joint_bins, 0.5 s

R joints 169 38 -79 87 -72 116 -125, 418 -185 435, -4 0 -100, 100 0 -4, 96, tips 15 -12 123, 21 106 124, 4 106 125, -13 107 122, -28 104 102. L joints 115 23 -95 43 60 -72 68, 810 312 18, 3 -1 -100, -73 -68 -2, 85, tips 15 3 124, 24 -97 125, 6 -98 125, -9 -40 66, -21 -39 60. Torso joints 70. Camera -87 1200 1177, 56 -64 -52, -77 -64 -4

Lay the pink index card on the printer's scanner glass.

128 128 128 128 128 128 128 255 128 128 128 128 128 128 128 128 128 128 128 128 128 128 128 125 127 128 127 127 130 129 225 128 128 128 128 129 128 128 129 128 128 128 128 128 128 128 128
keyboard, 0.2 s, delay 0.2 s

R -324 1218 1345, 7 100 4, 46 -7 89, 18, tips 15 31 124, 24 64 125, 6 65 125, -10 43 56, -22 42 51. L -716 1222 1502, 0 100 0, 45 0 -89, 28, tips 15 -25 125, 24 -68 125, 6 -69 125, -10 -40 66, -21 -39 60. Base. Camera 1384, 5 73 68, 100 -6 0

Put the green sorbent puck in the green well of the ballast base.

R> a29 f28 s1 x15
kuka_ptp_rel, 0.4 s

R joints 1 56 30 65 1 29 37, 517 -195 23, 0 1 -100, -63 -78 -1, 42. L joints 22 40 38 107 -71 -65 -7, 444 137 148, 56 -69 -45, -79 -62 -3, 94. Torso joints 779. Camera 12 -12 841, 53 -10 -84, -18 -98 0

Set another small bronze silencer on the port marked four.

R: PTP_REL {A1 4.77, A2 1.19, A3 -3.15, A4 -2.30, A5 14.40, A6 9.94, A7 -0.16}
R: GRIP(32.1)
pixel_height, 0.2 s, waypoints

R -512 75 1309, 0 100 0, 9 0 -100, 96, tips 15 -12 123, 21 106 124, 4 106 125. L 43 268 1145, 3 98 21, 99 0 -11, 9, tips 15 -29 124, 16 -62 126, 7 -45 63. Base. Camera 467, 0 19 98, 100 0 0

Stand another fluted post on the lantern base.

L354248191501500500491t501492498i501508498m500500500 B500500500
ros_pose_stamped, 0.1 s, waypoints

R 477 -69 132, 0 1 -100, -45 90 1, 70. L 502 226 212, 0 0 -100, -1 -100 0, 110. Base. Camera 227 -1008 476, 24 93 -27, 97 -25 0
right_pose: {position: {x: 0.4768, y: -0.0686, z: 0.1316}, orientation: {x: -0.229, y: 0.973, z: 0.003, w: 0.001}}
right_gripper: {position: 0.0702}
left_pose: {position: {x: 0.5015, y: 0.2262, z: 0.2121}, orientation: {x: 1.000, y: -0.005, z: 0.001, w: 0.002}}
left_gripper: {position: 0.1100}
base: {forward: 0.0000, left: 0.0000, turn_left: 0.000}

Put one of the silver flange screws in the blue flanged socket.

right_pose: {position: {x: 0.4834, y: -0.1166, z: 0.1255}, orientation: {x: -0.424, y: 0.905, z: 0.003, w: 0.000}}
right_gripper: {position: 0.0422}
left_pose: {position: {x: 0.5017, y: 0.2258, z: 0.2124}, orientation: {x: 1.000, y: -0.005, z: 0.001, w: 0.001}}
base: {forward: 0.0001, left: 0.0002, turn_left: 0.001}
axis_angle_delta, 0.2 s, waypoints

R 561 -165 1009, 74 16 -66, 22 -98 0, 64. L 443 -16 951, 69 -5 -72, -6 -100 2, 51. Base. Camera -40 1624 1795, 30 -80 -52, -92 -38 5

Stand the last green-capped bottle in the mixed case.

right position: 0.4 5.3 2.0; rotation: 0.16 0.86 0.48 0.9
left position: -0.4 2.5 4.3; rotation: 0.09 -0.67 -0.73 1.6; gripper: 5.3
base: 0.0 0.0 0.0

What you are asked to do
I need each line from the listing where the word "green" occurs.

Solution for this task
Put the green sorbent puck in the green well of the ballast base.
Stand the last green-capped bottle in the mixed case.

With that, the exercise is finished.